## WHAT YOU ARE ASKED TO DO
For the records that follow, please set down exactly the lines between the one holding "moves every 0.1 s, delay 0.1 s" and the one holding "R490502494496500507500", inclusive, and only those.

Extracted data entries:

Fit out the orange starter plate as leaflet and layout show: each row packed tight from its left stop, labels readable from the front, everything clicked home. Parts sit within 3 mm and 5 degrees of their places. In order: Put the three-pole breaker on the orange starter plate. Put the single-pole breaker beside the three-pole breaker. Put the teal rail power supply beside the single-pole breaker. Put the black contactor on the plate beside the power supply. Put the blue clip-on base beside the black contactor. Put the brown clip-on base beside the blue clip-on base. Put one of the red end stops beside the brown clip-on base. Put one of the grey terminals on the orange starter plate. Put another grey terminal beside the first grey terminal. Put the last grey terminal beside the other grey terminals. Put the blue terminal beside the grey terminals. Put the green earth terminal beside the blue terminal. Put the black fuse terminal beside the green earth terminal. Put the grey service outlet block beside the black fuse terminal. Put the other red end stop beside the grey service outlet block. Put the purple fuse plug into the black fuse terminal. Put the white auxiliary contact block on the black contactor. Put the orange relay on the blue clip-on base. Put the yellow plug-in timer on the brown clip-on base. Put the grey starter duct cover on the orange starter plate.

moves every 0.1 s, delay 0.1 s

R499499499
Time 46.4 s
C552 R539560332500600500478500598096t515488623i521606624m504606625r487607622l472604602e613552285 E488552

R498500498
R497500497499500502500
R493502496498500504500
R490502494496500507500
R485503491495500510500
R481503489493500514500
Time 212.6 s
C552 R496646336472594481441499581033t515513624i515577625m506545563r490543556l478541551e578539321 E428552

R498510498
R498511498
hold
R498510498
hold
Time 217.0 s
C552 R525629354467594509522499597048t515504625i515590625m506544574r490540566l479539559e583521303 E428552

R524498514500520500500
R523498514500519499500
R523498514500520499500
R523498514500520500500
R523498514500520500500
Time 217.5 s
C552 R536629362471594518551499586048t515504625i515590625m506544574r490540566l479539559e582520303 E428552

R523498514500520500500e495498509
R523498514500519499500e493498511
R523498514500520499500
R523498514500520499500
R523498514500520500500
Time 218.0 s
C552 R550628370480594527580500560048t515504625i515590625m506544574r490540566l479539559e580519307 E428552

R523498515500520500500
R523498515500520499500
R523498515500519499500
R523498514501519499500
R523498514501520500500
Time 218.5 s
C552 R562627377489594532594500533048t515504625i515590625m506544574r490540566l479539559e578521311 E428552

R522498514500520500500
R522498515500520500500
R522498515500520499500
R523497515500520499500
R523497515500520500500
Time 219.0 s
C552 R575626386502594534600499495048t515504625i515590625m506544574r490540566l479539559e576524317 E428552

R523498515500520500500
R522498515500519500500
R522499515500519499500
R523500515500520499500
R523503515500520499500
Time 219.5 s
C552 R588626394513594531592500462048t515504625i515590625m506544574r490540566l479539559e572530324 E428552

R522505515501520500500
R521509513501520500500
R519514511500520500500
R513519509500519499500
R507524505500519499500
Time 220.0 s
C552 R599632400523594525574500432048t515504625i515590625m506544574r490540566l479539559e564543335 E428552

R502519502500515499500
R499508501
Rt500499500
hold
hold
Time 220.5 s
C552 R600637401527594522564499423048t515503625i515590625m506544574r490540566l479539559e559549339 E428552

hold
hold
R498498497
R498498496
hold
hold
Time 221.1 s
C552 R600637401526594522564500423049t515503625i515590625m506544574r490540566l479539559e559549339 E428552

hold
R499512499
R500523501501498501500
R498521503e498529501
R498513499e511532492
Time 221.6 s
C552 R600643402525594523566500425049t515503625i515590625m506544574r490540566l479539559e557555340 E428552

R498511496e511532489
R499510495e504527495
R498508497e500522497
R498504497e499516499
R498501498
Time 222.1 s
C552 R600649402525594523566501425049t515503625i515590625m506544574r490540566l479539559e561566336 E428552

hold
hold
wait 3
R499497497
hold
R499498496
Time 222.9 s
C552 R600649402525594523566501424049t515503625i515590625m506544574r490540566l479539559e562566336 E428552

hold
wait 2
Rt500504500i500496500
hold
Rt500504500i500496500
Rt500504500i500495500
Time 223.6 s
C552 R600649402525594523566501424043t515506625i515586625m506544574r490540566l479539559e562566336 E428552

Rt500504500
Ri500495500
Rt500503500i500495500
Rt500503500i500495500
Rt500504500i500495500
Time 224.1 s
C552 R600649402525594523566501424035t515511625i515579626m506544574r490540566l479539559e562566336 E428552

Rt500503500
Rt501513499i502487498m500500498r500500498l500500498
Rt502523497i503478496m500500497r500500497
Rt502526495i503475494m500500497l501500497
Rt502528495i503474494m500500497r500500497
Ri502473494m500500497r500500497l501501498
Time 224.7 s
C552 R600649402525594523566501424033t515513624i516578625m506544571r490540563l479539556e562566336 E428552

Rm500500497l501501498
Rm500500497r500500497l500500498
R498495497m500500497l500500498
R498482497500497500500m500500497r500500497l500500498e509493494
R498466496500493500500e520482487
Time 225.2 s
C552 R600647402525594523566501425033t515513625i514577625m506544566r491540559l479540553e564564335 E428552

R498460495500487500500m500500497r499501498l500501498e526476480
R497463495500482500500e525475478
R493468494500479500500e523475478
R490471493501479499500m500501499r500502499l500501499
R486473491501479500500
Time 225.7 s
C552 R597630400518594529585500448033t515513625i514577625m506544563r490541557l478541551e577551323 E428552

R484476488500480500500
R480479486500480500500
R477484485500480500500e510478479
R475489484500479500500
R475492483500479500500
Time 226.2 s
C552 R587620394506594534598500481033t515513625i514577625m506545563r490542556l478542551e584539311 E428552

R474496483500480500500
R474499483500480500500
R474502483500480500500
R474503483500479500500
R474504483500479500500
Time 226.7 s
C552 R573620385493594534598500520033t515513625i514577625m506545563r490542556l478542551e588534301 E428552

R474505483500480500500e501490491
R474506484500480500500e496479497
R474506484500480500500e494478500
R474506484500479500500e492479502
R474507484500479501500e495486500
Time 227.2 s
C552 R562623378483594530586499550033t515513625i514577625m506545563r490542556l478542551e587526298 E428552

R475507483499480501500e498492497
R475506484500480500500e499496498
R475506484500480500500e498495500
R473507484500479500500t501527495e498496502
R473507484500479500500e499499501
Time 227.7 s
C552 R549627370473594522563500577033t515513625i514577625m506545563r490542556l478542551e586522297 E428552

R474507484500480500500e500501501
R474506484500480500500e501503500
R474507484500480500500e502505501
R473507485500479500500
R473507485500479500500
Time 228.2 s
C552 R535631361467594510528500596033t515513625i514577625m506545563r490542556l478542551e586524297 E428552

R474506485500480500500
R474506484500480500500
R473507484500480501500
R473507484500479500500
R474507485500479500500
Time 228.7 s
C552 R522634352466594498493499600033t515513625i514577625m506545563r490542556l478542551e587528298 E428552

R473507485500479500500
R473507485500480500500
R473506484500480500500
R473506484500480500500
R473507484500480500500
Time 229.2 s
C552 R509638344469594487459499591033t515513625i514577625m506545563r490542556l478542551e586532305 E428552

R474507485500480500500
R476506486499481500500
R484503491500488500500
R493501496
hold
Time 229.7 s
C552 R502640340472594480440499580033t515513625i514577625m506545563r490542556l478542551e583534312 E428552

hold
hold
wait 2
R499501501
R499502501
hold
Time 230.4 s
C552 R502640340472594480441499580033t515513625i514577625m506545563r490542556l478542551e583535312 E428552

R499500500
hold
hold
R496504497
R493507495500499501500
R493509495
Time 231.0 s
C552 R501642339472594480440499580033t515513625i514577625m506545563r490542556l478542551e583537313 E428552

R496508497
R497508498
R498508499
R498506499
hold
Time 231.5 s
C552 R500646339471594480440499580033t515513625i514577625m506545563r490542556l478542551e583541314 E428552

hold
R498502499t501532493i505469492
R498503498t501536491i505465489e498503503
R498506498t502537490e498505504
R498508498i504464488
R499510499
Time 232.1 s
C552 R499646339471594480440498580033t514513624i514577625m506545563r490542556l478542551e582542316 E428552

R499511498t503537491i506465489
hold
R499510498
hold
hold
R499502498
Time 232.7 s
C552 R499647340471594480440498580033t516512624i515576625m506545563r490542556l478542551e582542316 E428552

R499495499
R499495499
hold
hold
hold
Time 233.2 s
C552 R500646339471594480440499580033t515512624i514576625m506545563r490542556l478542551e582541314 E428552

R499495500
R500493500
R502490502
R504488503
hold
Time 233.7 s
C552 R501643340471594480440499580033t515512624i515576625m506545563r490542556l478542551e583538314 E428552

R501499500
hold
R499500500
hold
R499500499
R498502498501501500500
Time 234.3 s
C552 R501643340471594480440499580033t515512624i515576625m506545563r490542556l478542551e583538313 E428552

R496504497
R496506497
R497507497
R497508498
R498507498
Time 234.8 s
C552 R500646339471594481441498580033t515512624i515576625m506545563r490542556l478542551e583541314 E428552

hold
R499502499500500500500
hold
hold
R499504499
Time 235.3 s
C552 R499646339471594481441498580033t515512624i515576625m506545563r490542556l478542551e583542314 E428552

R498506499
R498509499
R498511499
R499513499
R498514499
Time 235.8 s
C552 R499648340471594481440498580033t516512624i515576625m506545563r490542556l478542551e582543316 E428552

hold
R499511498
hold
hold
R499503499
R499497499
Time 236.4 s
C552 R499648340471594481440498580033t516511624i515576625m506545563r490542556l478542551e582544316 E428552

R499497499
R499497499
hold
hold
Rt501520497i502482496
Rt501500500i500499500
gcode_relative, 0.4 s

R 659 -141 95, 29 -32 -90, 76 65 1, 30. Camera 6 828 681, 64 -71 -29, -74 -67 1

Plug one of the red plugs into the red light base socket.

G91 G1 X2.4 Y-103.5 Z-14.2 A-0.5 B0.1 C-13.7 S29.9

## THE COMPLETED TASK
moves every 0.1 s, delay 0.1 s

R499499499
Time 46.4 s
C552 R539560332500600500478500598096t515488623i521606624m504606625r487607622l472604602e613552285 E488552

R498500498
R497500497499500502500
R493502496498500504500
R490502494496500507500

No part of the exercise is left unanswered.